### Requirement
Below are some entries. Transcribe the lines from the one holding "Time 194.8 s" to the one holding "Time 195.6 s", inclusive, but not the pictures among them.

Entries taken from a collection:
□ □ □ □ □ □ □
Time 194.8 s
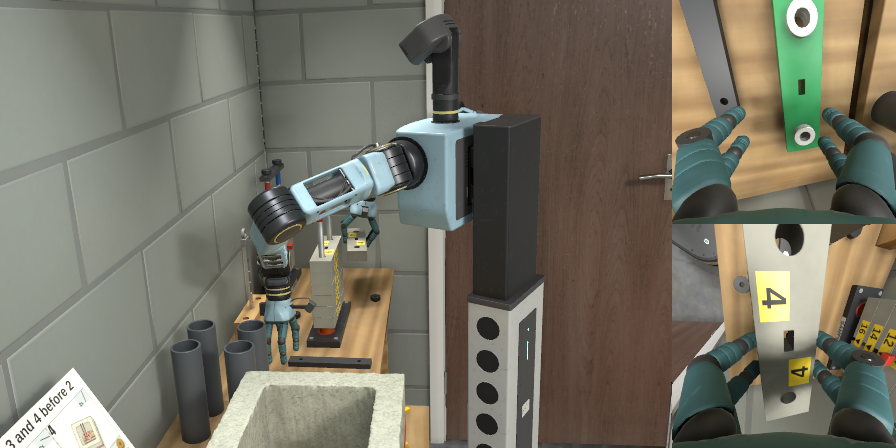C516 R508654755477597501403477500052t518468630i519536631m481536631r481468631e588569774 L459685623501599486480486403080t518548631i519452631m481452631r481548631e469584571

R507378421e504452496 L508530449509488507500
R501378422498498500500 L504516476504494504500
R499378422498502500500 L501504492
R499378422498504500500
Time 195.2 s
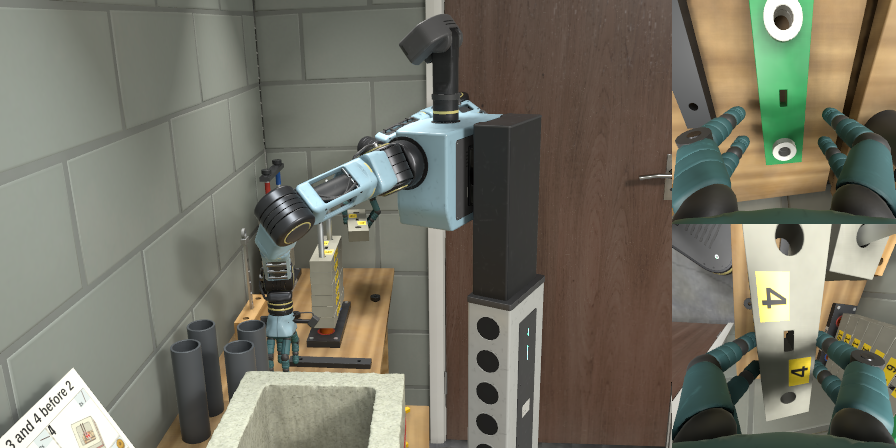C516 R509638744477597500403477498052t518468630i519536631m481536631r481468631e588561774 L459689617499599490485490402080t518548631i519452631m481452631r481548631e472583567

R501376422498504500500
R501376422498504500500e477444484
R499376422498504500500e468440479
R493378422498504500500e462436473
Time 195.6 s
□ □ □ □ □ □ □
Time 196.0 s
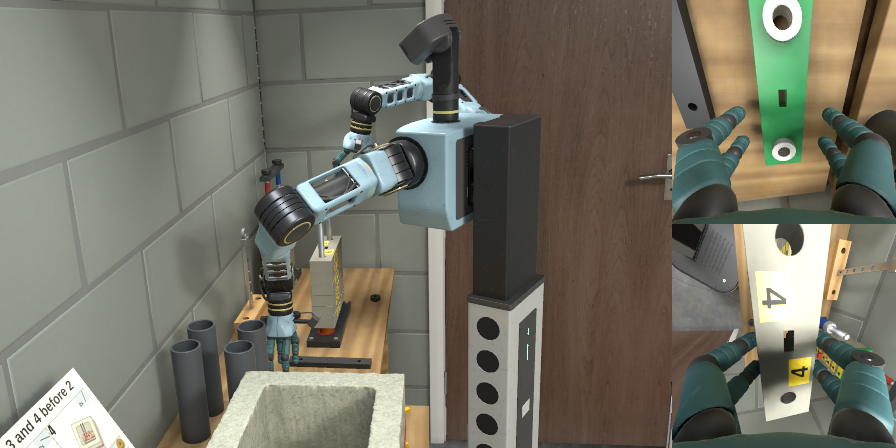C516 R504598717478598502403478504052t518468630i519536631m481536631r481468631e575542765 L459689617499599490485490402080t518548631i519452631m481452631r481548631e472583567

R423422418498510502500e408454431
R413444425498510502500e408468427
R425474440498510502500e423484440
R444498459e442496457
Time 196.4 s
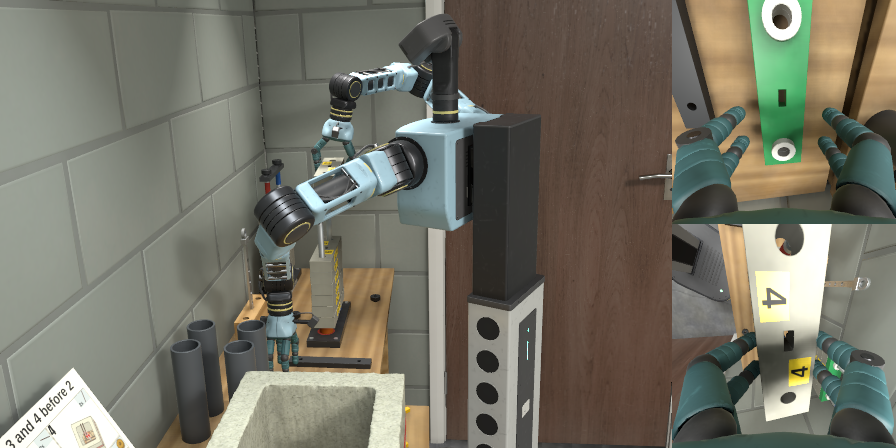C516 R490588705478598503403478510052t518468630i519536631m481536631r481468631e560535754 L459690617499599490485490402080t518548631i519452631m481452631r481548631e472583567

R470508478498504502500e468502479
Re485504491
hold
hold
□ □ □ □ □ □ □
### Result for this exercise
Time 194.8 s
C516 R508654755477597501403477500052t518468630i519536631m481536631r481468631e588569774 L459685623501599486480486403080t518548631i519452631m481452631r481548631e469584571

R507378421e504452496 L508530449509488507500
R501378422498498500500 L504516476504494504500
R499378422498502500500 L501504492
R499378422498504500500
Time 195.2 s
C516 R509638744477597500403477498052t518468630i519536631m481536631r481468631e588561774 L459689617499599490485490402080t518548631i519452631m481452631r481548631e472583567

R501376422498504500500
R501376422498504500500e477444484
R499376422498504500500e468440479
R493378422498504500500e462436473
Time 195.6 s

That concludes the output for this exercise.